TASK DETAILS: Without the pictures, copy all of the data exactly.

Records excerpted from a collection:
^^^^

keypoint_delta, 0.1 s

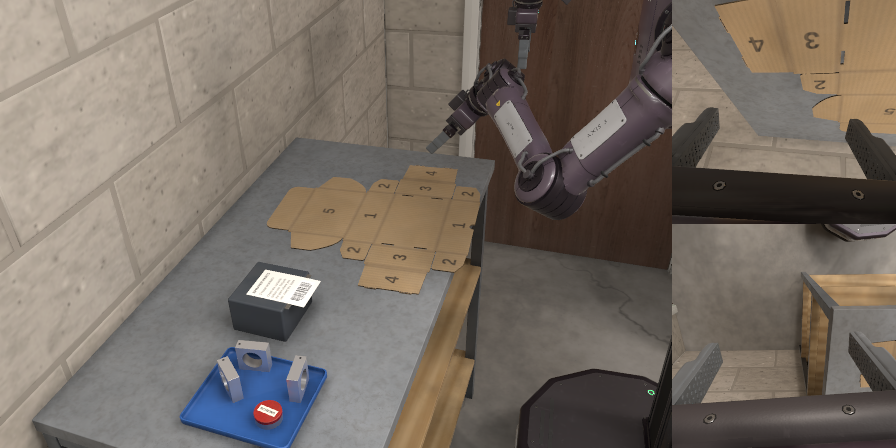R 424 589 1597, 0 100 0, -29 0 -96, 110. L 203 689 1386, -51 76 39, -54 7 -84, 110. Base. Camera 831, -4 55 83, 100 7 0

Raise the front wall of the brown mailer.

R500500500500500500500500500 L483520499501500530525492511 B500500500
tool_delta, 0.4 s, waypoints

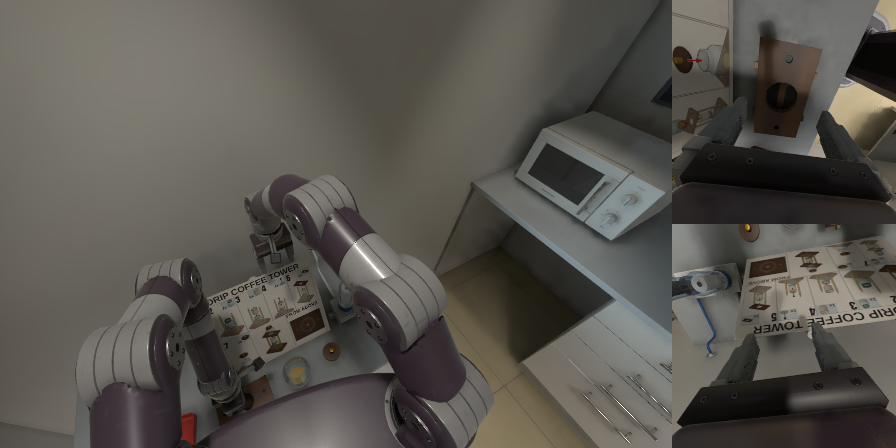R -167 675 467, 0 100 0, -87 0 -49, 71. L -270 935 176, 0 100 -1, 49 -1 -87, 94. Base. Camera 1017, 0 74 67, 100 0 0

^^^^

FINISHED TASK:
keypoint_delta, 0.1 s

R 424 589 1597, 0 100 0, -29 0 -96, 110. L 203 689 1386, -51 76 39, -54 7 -84, 110. Base. Camera 831, -4 55 83, 100 7 0

Raise the front wall of the brown mailer.

R500500500500500500500500500 L483520499501500530525492511 B500500500
tool_delta, 0.4 s, waypoints

R -167 675 467, 0 100 0, -87 0 -49, 71. L -270 935 176, 0 100 -1, 49 -1 -87, 94. Base. Camera 1017, 0 74 67, 100 0 0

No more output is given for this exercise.